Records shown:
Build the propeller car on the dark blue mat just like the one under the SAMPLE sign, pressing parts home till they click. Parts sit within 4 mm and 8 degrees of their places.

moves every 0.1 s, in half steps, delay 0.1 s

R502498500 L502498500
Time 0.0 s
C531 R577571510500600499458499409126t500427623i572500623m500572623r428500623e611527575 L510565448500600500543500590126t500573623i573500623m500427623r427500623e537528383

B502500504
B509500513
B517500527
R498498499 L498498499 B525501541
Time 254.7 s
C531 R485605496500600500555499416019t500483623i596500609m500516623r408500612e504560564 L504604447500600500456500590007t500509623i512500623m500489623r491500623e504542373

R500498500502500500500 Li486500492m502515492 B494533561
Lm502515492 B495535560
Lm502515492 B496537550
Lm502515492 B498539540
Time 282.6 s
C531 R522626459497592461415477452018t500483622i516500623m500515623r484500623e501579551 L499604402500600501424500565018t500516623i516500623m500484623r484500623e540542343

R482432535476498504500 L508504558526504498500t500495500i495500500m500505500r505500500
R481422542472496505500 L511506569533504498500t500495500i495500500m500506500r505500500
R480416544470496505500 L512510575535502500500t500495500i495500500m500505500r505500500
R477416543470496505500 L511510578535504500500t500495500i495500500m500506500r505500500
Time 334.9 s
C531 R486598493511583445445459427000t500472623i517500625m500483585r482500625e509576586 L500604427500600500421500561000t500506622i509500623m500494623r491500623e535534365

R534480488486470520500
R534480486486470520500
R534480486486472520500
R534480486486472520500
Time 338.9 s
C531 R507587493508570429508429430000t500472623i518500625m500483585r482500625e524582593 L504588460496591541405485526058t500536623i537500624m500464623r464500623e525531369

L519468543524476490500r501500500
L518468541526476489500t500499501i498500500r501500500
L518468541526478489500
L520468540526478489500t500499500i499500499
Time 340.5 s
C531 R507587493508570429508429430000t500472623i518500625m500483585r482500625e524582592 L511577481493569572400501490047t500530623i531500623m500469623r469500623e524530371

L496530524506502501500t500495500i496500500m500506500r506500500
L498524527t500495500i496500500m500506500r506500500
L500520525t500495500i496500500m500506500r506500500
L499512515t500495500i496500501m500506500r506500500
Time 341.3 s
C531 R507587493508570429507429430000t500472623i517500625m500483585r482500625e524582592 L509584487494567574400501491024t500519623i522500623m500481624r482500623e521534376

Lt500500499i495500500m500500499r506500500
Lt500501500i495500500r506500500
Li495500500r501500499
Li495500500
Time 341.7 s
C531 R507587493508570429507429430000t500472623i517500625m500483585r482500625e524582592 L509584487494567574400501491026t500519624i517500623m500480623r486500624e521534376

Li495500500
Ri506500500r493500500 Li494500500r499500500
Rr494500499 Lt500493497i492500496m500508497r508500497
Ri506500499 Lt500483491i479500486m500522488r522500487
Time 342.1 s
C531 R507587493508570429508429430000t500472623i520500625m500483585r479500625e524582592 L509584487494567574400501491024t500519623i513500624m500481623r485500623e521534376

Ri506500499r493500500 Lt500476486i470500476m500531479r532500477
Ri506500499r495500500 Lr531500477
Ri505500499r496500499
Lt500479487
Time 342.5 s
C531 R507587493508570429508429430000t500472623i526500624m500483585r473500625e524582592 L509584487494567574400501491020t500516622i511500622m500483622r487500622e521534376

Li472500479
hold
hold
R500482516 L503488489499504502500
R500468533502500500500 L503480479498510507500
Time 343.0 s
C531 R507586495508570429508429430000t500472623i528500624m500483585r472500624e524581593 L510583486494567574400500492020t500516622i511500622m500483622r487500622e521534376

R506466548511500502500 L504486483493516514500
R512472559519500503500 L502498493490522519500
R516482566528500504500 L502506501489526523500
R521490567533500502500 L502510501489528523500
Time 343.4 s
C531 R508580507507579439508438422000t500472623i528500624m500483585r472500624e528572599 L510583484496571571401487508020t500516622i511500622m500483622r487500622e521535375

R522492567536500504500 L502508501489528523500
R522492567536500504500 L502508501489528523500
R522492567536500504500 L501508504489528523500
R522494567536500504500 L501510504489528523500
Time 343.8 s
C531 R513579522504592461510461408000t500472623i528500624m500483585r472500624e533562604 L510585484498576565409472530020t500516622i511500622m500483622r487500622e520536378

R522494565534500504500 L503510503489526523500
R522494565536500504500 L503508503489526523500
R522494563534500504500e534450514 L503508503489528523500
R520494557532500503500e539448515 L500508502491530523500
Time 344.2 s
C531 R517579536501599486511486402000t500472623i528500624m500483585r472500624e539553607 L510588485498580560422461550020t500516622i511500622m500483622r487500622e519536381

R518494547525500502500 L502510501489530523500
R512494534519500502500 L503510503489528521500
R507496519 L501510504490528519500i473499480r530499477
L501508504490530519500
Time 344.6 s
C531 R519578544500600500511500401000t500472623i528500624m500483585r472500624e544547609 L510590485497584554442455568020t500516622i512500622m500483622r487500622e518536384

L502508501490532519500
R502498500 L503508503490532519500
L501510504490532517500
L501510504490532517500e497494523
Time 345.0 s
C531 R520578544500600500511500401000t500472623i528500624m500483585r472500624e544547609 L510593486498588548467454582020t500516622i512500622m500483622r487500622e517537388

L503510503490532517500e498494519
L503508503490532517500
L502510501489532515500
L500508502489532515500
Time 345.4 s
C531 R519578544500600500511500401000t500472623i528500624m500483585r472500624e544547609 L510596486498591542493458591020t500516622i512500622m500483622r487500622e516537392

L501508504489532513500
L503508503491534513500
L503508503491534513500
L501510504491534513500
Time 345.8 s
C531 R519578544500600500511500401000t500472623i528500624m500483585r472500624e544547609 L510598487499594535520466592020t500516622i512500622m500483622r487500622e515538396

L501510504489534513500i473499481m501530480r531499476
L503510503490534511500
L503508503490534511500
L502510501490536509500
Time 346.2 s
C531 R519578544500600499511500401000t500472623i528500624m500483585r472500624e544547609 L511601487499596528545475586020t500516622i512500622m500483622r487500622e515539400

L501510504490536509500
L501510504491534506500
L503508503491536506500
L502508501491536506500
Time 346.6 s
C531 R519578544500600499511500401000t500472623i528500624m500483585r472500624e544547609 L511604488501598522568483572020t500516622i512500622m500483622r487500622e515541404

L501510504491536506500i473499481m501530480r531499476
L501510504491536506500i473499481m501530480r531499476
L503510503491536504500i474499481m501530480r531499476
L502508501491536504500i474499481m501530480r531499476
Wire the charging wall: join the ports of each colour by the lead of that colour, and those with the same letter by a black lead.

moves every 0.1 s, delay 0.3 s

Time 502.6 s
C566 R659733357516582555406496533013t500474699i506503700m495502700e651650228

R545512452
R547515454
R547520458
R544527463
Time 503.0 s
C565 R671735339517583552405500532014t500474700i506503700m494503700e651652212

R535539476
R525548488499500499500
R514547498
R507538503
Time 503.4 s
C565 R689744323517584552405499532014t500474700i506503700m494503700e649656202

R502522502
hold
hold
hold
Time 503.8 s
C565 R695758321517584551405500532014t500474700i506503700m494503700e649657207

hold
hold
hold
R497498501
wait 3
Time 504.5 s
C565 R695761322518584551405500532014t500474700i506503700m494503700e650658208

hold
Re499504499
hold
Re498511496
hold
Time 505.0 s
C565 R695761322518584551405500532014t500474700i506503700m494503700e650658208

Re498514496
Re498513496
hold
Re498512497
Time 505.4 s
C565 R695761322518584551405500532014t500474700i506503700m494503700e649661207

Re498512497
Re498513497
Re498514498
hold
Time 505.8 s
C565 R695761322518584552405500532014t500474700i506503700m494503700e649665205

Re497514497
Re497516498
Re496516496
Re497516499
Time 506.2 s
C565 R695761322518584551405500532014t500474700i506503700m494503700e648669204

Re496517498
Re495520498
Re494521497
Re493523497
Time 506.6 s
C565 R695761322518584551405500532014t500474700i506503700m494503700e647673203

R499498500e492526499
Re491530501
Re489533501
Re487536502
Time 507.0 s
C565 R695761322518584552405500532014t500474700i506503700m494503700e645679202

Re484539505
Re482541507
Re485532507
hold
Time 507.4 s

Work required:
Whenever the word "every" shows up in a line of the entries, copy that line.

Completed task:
moves every 0.1 s, in half steps, delay 0.1 s
moves every 0.1 s, delay 0.3 s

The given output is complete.